What have the people who attend your workshops in common? What brings them together?
I think that it is passion that brings us all together. Many of the participants came to my workshops when they had the feeling that something was missing out of their creative lives. When they arrived at my workshops, they actually realized that a lot of creativity was just sleeping inside of them. I encourage people to come to my workshops without any expectations. From this point on, each of them takes what appeal them most. I am challenging them to live on their own those three days of shooting, to let themselves free to feel, know and see without any judgements. I just bring these people together and they are doing a great job!

 

 


Apart from the pure photography involvement, your workshops are equally attractive for the attendees for the discussions and debates on the best photos selected, following the shooting sessions. In your opinion what brings more impact for the best selected photos: it is the mood, the story, the composition or the technical perfection?
At the time of selection, I am open to know and understand the point of view of each participant. We are about 20 different people with 20 different points of view. The mood, the story, the composition, the technical perfection, all these are very important in achieving a good image, but for me there is another much more important aspect: simplicity and authenticity.

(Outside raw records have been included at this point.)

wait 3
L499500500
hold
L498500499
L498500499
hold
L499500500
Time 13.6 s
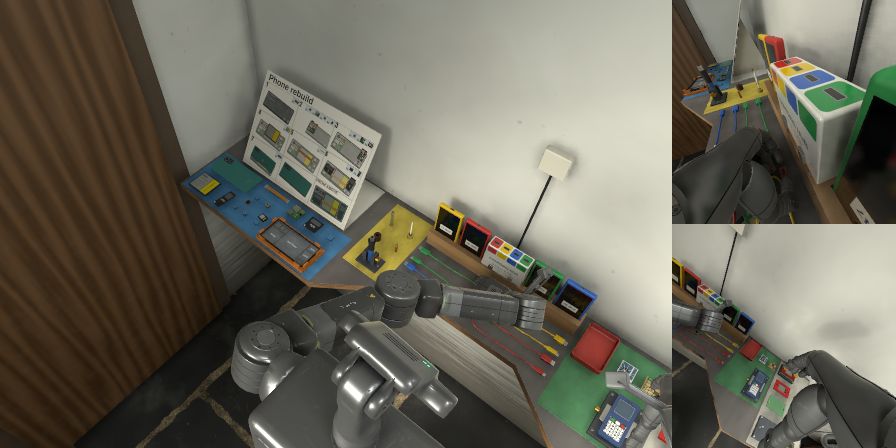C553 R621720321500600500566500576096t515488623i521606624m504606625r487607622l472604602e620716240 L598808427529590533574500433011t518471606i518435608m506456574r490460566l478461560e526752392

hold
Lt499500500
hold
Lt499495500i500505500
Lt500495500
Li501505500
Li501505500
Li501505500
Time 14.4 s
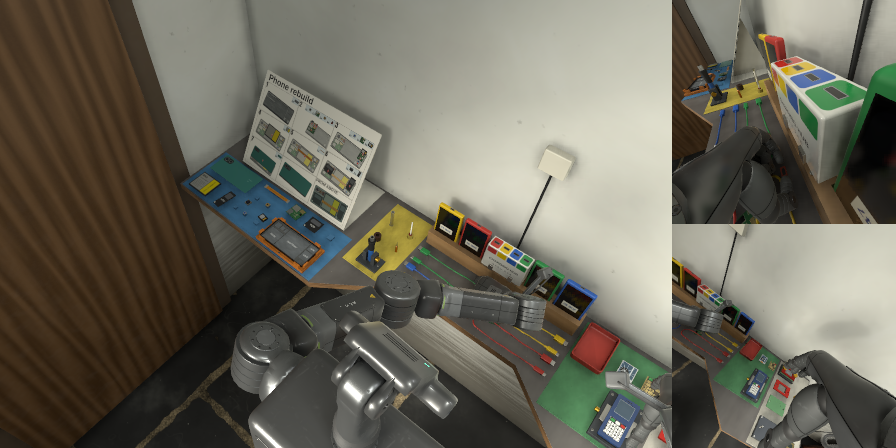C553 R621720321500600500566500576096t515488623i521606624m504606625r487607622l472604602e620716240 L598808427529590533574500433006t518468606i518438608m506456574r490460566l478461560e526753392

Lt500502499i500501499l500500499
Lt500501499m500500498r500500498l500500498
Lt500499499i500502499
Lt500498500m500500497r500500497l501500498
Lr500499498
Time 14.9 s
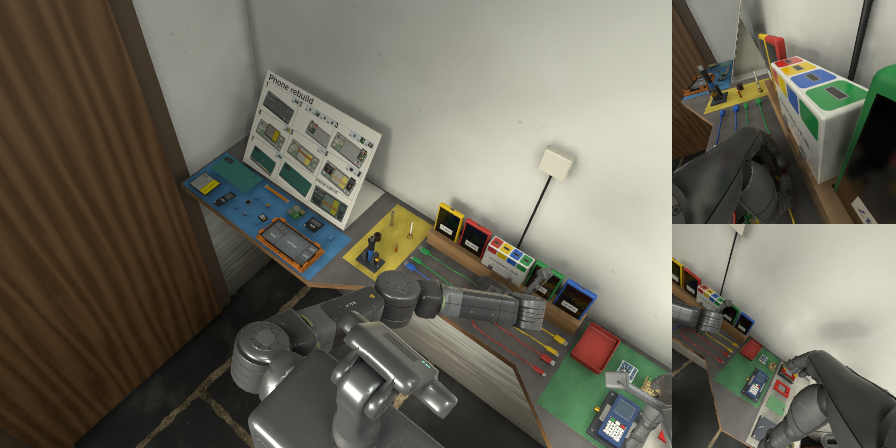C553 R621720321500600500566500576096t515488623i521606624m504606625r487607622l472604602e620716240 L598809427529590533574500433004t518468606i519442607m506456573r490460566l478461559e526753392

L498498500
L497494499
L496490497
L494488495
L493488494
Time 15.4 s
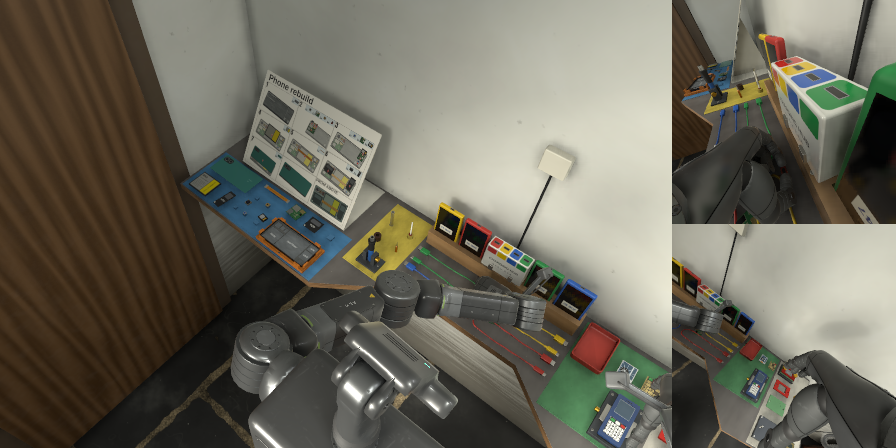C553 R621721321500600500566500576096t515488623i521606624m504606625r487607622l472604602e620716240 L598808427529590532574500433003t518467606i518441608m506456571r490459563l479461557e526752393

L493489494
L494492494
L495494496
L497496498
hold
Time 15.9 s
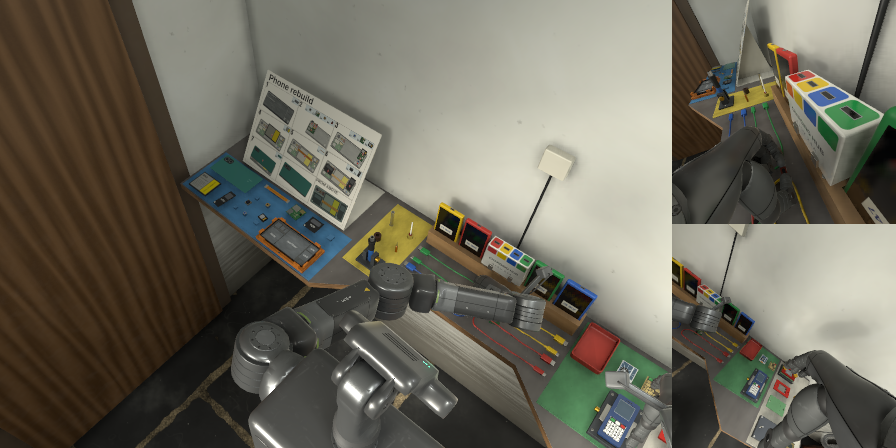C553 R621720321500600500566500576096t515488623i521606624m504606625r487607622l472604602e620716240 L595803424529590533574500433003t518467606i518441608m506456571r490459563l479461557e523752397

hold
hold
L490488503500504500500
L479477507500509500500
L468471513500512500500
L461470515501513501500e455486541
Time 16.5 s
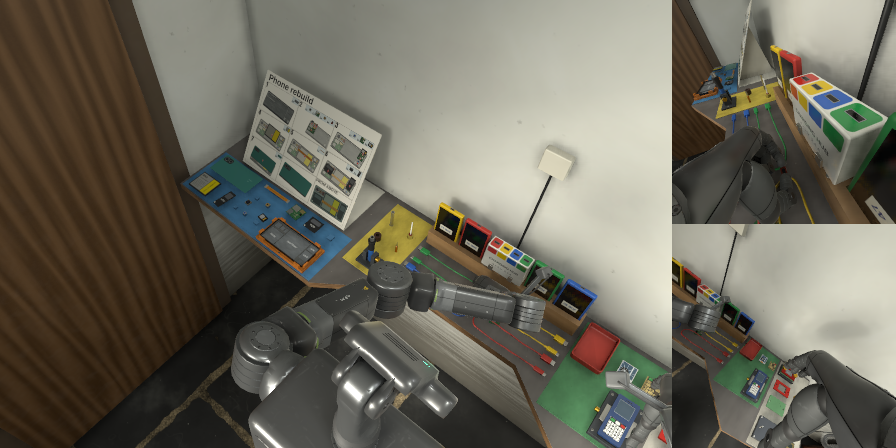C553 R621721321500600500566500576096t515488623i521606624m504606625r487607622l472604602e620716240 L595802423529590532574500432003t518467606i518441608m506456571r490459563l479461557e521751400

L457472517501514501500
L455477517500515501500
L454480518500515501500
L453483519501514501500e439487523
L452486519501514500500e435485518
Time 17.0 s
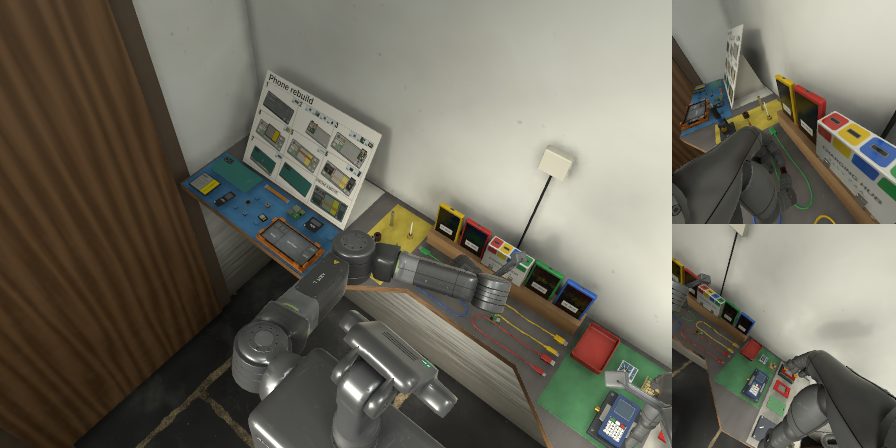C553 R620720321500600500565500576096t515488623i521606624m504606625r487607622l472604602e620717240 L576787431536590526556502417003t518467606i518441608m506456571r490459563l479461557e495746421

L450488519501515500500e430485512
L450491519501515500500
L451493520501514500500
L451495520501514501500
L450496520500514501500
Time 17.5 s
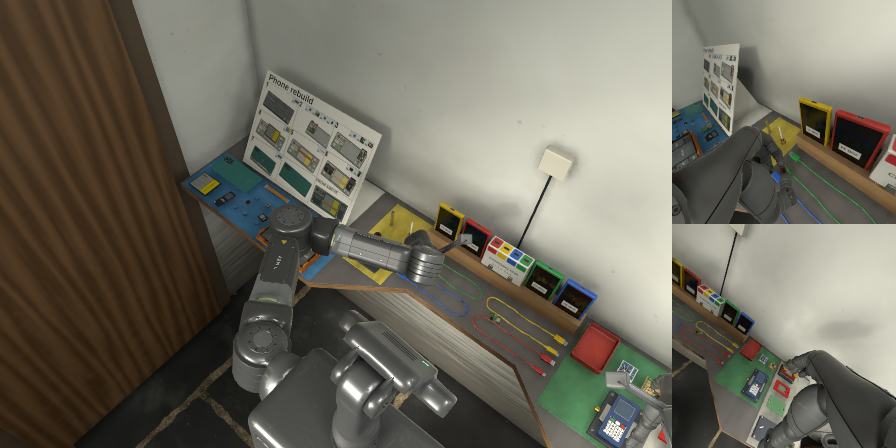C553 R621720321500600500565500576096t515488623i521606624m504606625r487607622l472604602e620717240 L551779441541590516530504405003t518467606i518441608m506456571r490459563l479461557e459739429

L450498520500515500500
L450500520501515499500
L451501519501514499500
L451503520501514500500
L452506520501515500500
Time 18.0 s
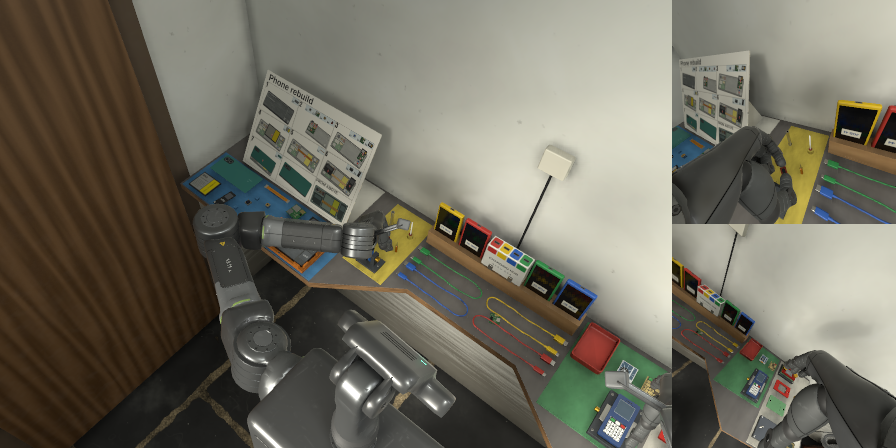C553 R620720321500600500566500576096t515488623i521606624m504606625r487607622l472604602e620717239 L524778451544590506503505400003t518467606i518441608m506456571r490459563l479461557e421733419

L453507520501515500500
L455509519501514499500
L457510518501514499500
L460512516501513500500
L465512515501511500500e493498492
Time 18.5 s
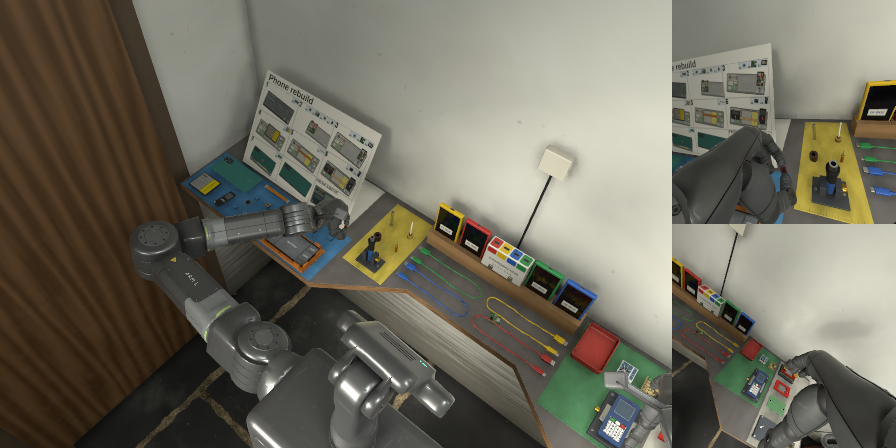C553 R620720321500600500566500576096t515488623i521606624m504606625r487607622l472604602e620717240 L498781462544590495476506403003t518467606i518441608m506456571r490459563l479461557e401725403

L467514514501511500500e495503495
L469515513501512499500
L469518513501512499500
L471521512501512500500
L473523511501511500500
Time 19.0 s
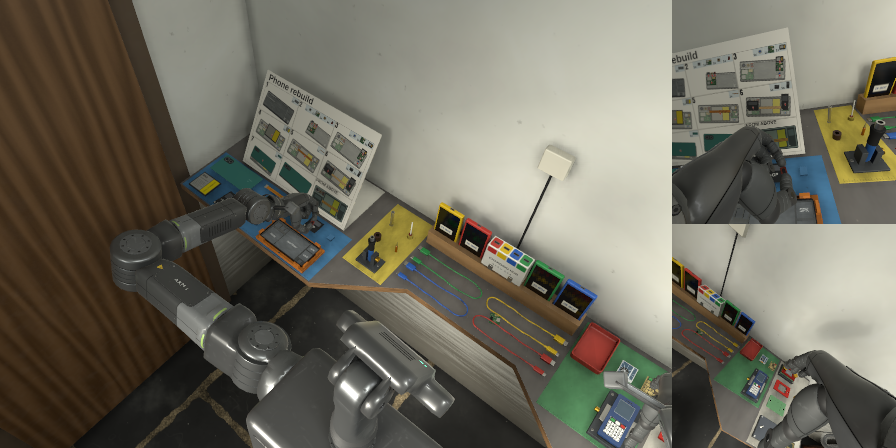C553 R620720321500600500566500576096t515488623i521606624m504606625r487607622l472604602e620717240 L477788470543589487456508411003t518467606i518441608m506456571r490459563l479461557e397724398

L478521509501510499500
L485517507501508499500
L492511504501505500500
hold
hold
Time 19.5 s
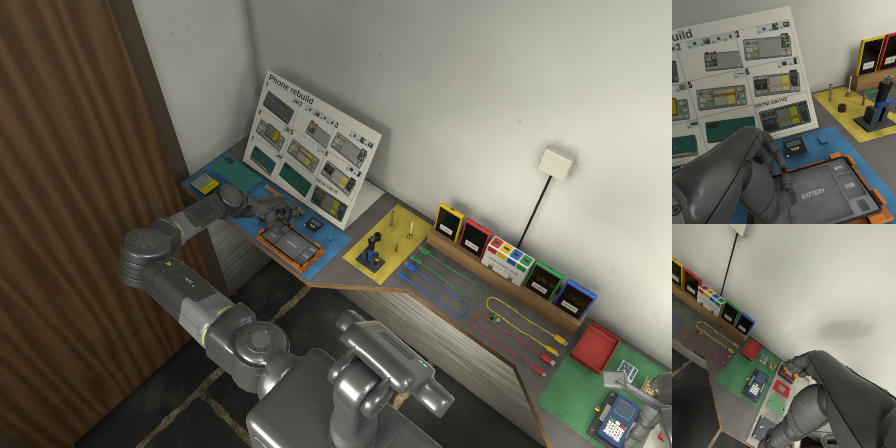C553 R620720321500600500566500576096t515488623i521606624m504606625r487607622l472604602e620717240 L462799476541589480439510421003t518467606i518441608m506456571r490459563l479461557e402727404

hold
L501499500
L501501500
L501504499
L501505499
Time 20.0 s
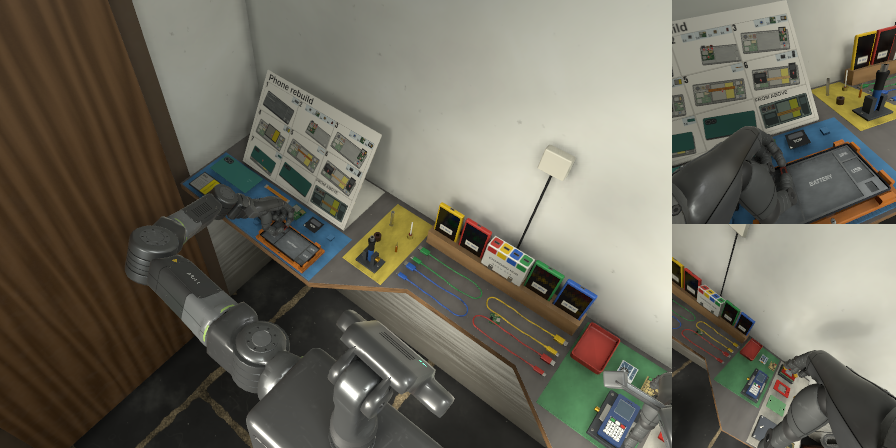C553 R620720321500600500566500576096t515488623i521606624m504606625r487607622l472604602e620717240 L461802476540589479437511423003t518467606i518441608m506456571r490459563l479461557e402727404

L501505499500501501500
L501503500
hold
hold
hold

The simplest they think and the more complex they look inside and outside themselves, the better photos they get.

 

 


You work with models since many years already. The models participating in your workshops are an important part of the story you want to build and convey. How do you chose the models and what would be your most important advice for the new comers in this in this type of fine art photography?
The models are as important as any other member of the crew. We are a whole team who direct the stage for our participants: models, assistants, make-up artists, designers, hair stylists, video assistants etc. Their roles are essential. First of all, the model must match the concept we chose. The models are our block of I would say stones, but I’d much better say human in which I am trying to crave (with) feelings. Regarding advices, I am trying to keep myself apart of them because every single man in this world has his own unique knowledge and experiences, but one thought I could share with the newcomers would be to care about, carefully listen and pay a lot of attention to all the members of a team they work with. I think it is very important to learn to co-work with people.

 

 


The success of model shooting sessions depends heavily on the model skills, on one hand, but also on your “stage director” skills, on the other hand. How do you manage to successfully communicate with the models, to make them fit in your story and to get the most of the mood from their performance in front of the cameras?
I am looking for models who can perform or even act. In Romania, there are many fashion models who are taught to pose, to look good in a plastic good way. It’s very difficult to melt a plastic model into feelings that’s why I’ve always looked for unconventional (according to fashion shootings) models. I’ve met some models who refused to get outside their beauty boxes. I am not looking for commercial beauty, I am trying to find expressive models and to reveal their inner beauty through movement, acting, dance, performance.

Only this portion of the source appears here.